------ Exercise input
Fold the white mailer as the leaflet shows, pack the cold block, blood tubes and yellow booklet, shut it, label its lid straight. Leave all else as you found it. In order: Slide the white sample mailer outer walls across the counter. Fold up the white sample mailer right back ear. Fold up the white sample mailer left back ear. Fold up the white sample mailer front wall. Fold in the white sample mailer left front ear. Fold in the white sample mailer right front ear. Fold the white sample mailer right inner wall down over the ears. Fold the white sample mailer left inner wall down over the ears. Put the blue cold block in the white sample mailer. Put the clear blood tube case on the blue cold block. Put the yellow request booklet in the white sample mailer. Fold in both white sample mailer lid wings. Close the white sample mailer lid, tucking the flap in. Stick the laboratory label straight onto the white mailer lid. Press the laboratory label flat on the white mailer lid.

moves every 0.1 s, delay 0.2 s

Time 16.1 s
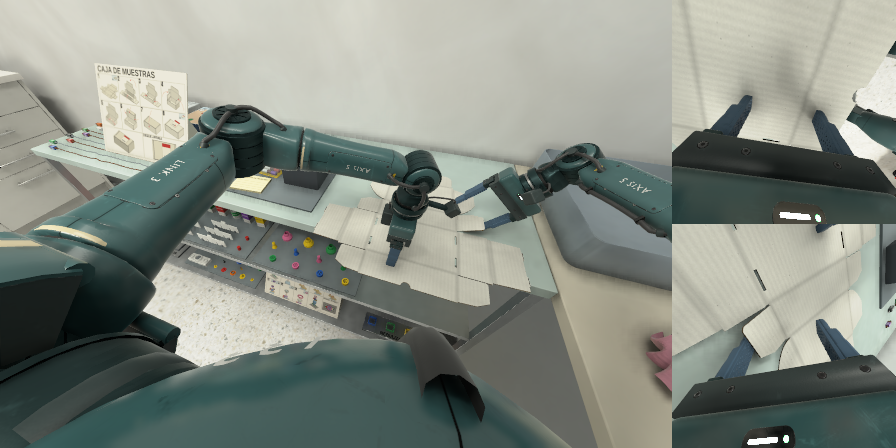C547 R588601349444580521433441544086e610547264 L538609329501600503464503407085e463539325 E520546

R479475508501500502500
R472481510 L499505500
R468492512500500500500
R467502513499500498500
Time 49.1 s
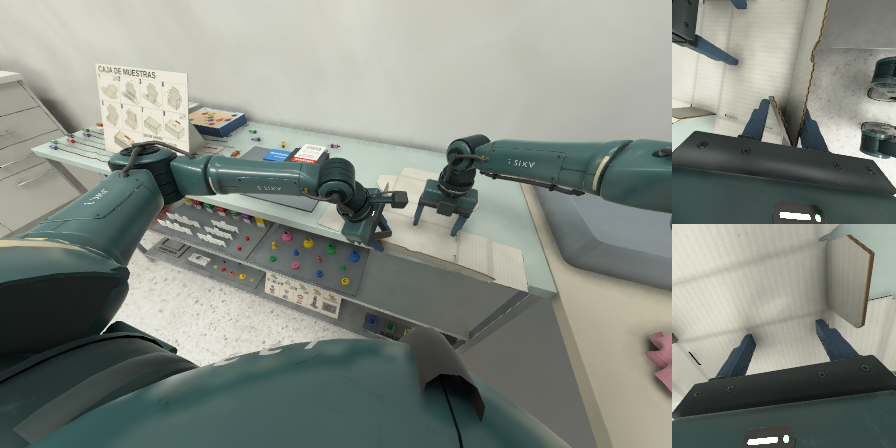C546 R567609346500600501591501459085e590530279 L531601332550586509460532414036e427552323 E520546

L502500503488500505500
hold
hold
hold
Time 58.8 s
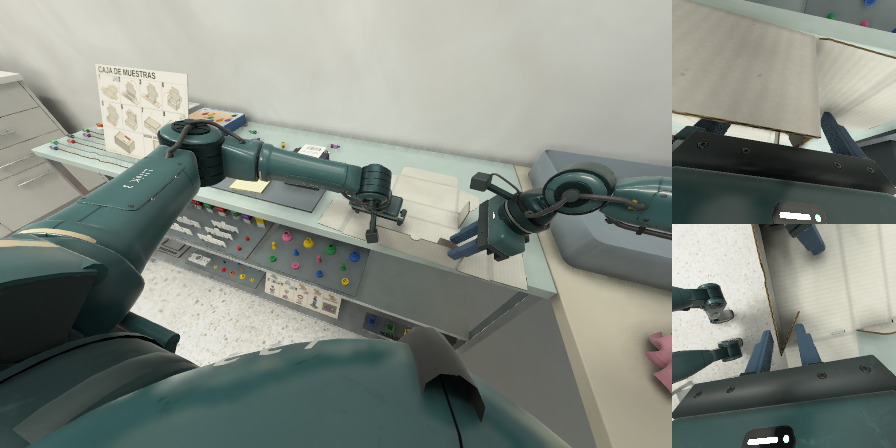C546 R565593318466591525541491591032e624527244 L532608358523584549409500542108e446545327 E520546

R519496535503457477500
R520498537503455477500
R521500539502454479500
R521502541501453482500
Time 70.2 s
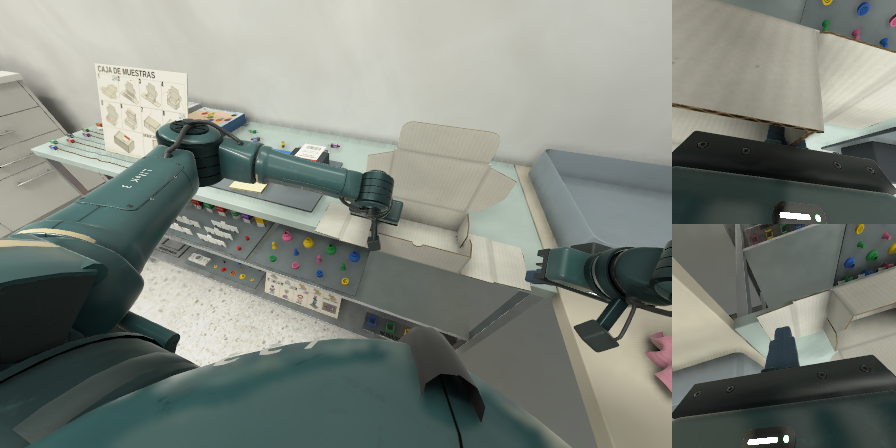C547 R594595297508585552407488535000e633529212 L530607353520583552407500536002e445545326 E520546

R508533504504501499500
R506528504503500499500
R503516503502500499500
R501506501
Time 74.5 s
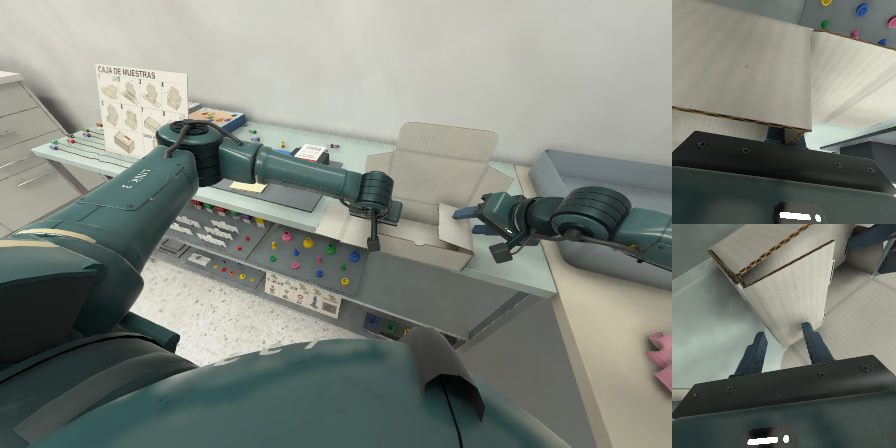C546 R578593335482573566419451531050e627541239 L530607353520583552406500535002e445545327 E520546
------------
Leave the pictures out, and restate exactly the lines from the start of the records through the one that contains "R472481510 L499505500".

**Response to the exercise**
Fold the white mailer as the leaflet shows, pack the cold block, blood tubes and yellow booklet, shut it, label its lid straight. Leave all else as you found it. In order: Slide the white sample mailer outer walls across the counter. Fold up the white sample mailer right back ear. Fold up the white sample mailer left back ear. Fold up the white sample mailer front wall. Fold in the white sample mailer left front ear. Fold in the white sample mailer right front ear. Fold the white sample mailer right inner wall down over the ears. Fold the white sample mailer left inner wall down over the ears. Put the blue cold block in the white sample mailer. Put the clear blood tube case on the blue cold block. Put the yellow request booklet in the white sample mailer. Fold in both white sample mailer lid wings. Close the white sample mailer lid, tucking the flap in. Stick the laboratory label straight onto the white mailer lid. Press the laboratory label flat on the white mailer lid.

moves every 0.1 s, delay 0.2 s

Time 16.1 s
C547 R588601349444580521433441544086e610547264 L538609329501600503464503407085e463539325 E520546

R479475508501500502500
R472481510 L499505500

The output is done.